Super El Niño pode encarecer alimentos e impactar a economia global

A formação de um ‘Super El Niño’ no Oceano Pacífico deve trazer consequências que vão além das alterações climáticas. O fenômeno tem potencial para gerar impactos significativos na economia, afetando a produção agrícola, os preços ao consumidor e os custos públicos para a recuperação de áreas atingidas por desastres naturais.

Historicamente, os anos sob a influência do El Niño são marcados pela escassez de produtos agrícolas e pela alta de preços. Esse cenário ocorre porque a incidência de secas severas, enchentes e ondas de calor prejudica as lavouras, resultando em perdas expressivas na produção total.

Esses reflexos chegam diretamente ao bolso do consumidor final. Com a redução da oferta de diversos alimentos, a tendência é que os preços subam, aumentando a pressão sobre o custo de vida e contribuindo para a inflação.

Os danos econômicos, contudo, não se limitam ao setor do agronegócio. Eventos climáticos extremos podem destruir rodovias, residências e outras infraestruturas essenciais, demandando vultosos investimentos para a reconstrução.

Estima-se que os prejuízos acumulados por secas, inundações e calor extremo já alcancem a casa dos trilhões de dólares em escala global.

No Rio Grande do Sul, como exemplo, as chuvas ocorridas em 2024 causaram mais de 100 deslizamentos em um trecho de 20 quilômetros de estrada. O custo para a reconstrução da via foi estimado em R$ 700.000.000,00, e a obra ainda permanecia em execução dois anos depois.

Além dos gastos diretos com obras de infraestrutura, empresas e produtores rurais enfrentam perdas financeiras devido à interrupção de suas atividades e à queda na produtividade.
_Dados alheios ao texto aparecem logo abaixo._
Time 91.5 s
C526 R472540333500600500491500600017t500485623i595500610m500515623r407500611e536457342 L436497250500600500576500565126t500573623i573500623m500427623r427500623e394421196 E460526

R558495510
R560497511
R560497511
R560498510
A combinação entre a menor oferta de alimentos e o aumento dos gastos governamentais e privados para reparar danos estruturais pode pressionar a economia. Quando a produção agrícola cai, os preços sobem; simultaneamente, recursos que poderiam ser investidos em outras áreas são destinados à reconstrução de instalações e estradas.

Especialistas alertam que esse conjunto de fatores pode comprometer o crescimento econômico mundial. O ciclo de impacto ocorre em etapas: o clima extremo prejudica a colheita, a baixa oferta encarece a comida e a destruição da infraestrutura eleva os custos de recuperação.

O El Niño é um fenômeno global. O aquecimento das águas do Pacífico altera a circulação atmosférica, provocando efeitos em diversas regiões do planeta. No episódio atual, cientistas destacam que o fenômeno ocorre em um mundo já aquecido pelo aquecimento global.

As previsões indicam uma probabilidade superior a 90% de um El Niño muito forte, com pico esperado para dezembro e intensidade elevada durante o primeiro semestre de 2027.

Embora ainda não seja possível precisar os impactos econômicos regionais, as previsões devem se tornar mais exatas conforme o fenômeno avance. Por ora, o ‘Super El Niño’ é visto como um desafio climático e uma ameaça real à segurança alimentar, à infraestrutura e à estabilidade econômica global.